Lost in Space? Vision-Language Models Struggle with Relative Camera Pose Estimation
This work highlights a critical limitation in grounding VLMs for 3D and multi-view spatial reasoning, which is important for applications in robotics and augmented reality, though it is incremental as it builds on existing benchmarks and diagnostic methods.
The paper tackled the problem of Vision-Language Models (VLMs) struggling with 3D spatial understanding by evaluating them on relative camera pose estimation, revealing that most VLMs fail to generalize beyond 2D heuristics, with state-of-the-art models like GPT-5 scoring 0.64 compared to geometric baselines at 0.97 and human performance at 0.92.
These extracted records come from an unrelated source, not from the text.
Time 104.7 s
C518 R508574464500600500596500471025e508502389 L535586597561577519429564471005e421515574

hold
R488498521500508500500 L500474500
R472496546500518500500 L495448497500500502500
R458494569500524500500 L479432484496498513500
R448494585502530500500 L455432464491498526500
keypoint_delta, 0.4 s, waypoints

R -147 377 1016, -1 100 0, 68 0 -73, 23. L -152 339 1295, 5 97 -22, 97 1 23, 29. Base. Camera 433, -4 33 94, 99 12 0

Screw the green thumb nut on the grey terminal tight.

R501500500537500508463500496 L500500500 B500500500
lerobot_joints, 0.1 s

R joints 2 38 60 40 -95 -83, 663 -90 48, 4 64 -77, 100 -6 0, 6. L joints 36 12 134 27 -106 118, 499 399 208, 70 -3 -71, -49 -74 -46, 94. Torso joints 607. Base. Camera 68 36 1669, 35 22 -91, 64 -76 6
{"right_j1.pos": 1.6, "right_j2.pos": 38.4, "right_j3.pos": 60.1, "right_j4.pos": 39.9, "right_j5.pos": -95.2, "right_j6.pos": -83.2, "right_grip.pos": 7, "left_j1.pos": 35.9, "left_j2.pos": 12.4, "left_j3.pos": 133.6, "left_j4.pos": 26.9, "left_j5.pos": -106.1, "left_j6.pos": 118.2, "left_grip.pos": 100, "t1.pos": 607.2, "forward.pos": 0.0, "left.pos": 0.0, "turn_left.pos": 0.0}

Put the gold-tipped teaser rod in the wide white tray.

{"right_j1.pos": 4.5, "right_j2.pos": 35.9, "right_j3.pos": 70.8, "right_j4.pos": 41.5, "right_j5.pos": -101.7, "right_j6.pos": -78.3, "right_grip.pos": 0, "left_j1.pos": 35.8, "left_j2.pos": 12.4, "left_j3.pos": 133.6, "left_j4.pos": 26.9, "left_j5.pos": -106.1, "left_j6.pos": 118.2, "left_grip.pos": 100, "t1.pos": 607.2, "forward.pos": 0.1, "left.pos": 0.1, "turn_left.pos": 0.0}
Vision-Language Models (VLMs) perform well in 2D perception and semantic reasoning compared to their limited understanding of 3D spatial structure. We investigate this gap using relative camera pose estimation (RCPE), a fundamental vision task that requires inferring relative camera translation and rotation from a pair of images. We introduce VRRPI-Bench, a benchmark derived from unlabeled egocentric videos with verbalized annotations of relative camera motion, reflecting realistic scenarios with simultaneous translation and rotation around a shared object. We further propose VRRPI-Diag, a diagnostic benchmark that isolates individual motion degrees of freedom. Despite the simplicity of RCPE, most VLMs fail to generalize beyond shallow 2D heuristics, particularly for depth changes and roll transformations along the optical axis. Even state-of-the-art models such as GPT-5 ($0.64$) fall short of classic geometric baselines ($0.97$) and human performance ($0.92$). Moreover, VLMs exhibit difficulty in multi-image reasoning, with inconsistent performance (best $59.7\%$) when integrating spatial cues across frames. Our findings reveal limitations in grounding VLMs in 3D and multi-view spatial reasoning.